Abstract

Endotracheal aspirates taken serially from mechanically ventilated premature infants born at < 28 weeks gestation between March 1992 and August 1993 were studied to determine whether early cytological changes would be a good predictor of lung damage in infants who develop chronic lung disease (CLD). CLD was diagnosed if the infant required supplemental oxygen at 36 weeks corrected gestational age. Fifty-five infants were enrolled in the study, five died and of the 50 infants remaining, 17 (34%) developed CLD. The infants with CLD had a significantly lower gestation (25.5 +/- 1.8 (mean +/- 1 SD) versus 26.2 +/- 0.9 weeks, p < 0.05), significantly more required surfactant (14/17 vs. 16/33, p < 0.05) and were ventilated for a significantly longer period (43.3 +/- 26.6 vs. 19.3 +/- 12.8 days, p < 0.0001).
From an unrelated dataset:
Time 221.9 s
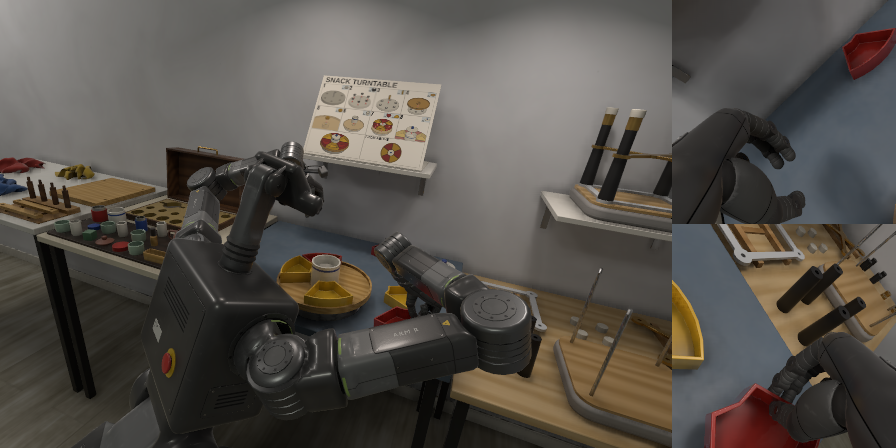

Endotracheal aspirate cytology showed that infants with CLD had significantly more degenerated columnar epithelial cells on day 3 (p = 0.001), and more neutrophils on day 10 (p = 0.007). Though not predictive of CLD, cytological changes consistent with bronchial epithelial and pulmonary damage followed by an inflammatory response were found in the tracheal aspirates of a group of infants clinically diagnosed with CLD.